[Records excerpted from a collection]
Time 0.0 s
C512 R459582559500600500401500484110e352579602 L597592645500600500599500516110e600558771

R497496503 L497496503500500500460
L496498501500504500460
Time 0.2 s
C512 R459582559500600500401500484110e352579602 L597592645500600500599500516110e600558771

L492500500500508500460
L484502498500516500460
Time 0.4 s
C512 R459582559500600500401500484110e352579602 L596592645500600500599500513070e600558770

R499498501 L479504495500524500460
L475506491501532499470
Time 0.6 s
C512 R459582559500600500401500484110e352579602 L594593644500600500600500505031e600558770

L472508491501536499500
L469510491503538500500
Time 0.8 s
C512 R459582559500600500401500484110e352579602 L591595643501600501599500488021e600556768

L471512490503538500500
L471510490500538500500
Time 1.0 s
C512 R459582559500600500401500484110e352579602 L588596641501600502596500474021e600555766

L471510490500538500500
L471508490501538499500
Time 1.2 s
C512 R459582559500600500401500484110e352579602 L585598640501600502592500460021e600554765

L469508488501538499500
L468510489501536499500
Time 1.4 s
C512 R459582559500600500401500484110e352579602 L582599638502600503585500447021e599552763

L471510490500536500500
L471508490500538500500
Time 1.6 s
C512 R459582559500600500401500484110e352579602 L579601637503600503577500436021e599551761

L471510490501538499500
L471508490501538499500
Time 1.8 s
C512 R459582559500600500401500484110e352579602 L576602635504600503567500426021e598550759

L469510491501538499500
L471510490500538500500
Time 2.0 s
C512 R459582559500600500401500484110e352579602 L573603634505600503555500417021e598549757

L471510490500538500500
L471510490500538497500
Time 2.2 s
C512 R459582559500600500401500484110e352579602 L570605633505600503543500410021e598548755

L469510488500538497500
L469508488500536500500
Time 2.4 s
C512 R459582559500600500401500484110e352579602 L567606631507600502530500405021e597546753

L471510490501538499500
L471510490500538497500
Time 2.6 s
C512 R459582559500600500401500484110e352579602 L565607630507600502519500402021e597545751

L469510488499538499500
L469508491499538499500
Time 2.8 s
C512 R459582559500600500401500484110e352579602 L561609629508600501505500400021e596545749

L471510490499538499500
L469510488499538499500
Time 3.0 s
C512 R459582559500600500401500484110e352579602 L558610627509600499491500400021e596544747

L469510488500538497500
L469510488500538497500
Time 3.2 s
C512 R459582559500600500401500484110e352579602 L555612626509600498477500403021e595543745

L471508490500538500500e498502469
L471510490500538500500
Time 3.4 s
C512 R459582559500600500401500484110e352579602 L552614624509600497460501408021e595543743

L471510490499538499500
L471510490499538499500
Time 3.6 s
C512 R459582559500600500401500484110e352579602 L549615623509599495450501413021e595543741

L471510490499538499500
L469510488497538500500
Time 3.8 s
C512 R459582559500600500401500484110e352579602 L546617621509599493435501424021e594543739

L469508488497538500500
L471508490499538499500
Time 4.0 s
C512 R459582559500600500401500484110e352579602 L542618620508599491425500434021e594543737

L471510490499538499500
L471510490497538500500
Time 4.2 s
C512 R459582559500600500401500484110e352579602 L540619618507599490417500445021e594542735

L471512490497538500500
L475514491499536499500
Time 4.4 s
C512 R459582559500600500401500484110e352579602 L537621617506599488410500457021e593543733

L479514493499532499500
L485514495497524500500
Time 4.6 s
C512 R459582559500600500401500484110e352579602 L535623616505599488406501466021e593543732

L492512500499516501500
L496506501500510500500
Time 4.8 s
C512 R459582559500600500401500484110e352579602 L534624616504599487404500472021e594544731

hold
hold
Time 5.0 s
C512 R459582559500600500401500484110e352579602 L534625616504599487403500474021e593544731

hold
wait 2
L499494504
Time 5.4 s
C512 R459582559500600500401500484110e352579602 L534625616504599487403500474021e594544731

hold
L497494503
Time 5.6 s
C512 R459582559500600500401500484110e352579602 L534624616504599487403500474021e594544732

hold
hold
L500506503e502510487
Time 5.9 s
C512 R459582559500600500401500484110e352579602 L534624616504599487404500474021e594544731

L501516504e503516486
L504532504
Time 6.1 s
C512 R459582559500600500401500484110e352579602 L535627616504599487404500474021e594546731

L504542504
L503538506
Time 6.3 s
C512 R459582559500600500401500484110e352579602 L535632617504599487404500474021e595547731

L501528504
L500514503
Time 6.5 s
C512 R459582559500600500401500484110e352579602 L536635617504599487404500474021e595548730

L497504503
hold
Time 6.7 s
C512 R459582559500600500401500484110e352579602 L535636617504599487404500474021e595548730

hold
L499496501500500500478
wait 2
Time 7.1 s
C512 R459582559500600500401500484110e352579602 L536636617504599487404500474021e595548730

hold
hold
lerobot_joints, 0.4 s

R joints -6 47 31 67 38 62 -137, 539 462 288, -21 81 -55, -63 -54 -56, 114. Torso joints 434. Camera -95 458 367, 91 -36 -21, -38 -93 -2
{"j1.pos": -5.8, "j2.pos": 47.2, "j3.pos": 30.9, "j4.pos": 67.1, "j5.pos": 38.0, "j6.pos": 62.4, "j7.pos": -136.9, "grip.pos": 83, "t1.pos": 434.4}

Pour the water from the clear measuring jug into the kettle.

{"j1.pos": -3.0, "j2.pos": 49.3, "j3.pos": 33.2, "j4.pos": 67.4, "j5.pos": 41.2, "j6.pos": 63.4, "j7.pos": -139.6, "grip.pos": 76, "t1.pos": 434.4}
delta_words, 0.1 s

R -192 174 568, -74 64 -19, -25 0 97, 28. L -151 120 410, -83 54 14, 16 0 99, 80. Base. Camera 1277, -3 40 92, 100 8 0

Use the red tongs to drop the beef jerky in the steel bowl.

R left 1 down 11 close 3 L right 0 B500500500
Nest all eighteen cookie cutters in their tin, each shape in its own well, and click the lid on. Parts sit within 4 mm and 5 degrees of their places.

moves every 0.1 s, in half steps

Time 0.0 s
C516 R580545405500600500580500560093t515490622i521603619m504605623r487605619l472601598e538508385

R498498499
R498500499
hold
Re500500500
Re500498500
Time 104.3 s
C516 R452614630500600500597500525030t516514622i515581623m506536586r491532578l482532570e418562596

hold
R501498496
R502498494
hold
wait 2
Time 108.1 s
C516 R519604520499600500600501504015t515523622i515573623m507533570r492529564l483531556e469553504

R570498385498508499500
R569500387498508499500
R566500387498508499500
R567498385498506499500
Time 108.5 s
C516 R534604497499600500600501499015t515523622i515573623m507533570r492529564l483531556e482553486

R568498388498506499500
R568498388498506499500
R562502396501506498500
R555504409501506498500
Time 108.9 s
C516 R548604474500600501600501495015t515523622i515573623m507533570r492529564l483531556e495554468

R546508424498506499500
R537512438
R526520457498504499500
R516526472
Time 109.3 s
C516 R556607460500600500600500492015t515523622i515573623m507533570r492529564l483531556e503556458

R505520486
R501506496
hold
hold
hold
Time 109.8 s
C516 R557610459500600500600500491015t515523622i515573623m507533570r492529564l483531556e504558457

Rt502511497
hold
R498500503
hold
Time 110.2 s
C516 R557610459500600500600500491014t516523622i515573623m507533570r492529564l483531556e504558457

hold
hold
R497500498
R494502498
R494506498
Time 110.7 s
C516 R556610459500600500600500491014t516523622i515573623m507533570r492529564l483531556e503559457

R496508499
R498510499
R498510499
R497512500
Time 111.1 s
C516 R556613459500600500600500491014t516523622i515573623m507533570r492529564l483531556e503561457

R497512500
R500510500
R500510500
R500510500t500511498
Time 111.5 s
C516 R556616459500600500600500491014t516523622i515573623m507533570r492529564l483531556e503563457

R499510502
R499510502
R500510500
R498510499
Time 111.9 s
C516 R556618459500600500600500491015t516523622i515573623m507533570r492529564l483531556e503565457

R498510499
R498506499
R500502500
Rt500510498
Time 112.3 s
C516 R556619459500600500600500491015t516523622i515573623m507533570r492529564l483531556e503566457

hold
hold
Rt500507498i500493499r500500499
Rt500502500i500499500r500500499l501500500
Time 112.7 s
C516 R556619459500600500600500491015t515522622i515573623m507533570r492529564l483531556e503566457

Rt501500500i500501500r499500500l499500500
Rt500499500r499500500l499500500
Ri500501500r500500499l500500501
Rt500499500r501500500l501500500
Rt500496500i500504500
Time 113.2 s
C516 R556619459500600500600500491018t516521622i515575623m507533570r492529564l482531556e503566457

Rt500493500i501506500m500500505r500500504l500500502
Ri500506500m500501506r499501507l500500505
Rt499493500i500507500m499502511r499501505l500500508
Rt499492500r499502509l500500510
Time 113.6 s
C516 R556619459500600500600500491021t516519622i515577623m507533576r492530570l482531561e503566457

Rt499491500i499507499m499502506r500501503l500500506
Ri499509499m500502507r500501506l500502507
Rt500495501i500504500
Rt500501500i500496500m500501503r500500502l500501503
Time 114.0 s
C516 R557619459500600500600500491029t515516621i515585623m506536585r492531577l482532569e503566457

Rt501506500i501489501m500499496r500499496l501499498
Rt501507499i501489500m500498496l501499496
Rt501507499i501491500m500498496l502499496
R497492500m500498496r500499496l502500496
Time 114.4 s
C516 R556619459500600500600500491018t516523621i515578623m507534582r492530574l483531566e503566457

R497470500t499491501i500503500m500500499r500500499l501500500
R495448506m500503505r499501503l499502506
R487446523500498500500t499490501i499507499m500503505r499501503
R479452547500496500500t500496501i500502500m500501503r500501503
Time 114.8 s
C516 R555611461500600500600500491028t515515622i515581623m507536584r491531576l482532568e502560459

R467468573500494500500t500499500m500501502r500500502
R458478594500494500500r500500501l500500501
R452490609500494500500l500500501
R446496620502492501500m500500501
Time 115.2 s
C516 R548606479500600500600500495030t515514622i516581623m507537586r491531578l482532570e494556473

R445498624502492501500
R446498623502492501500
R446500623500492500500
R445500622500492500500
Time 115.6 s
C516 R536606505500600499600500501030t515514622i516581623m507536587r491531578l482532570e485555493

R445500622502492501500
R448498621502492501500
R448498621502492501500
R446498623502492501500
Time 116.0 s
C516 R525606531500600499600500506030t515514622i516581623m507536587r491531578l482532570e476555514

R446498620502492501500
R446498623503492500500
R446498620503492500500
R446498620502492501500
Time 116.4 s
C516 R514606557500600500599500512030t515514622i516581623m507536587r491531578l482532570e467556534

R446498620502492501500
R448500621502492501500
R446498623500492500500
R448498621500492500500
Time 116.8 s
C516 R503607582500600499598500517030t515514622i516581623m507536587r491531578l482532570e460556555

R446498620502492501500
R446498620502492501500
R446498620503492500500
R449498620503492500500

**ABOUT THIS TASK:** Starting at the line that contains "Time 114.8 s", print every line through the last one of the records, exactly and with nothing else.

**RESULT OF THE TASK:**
Time 114.8 s
C516 R555611461500600500600500491028t515515622i515581623m507536584r491531576l482532568e502560459

R467468573500494500500t500499500m500501502r500500502
R458478594500494500500r500500501l500500501
R452490609500494500500l500500501
R446496620502492501500m500500501
Time 115.2 s
C516 R548606479500600500600500495030t515514622i516581623m507537586r491531578l482532570e494556473

R445498624502492501500
R446498623502492501500
R446500623500492500500
R445500622500492500500
Time 115.6 s
C516 R536606505500600499600500501030t515514622i516581623m507536587r491531578l482532570e485555493

R445500622502492501500
R448498621502492501500
R448498621502492501500
R446498623502492501500
Time 116.0 s
C516 R525606531500600499600500506030t515514622i516581623m507536587r491531578l482532570e476555514

R446498620502492501500
R446498623503492500500
R446498620503492500500
R446498620502492501500
Time 116.4 s
C516 R514606557500600500599500512030t515514622i516581623m507536587r491531578l482532570e467556534

R446498620502492501500
R448500621502492501500
R446498623500492500500
R448498621500492500500
Time 116.8 s
C516 R503607582500600499598500517030t515514622i516581623m507536587r491531578l482532570e460556555

R446498620502492501500
R446498620502492501500
R446498620503492500500
R449498620503492500500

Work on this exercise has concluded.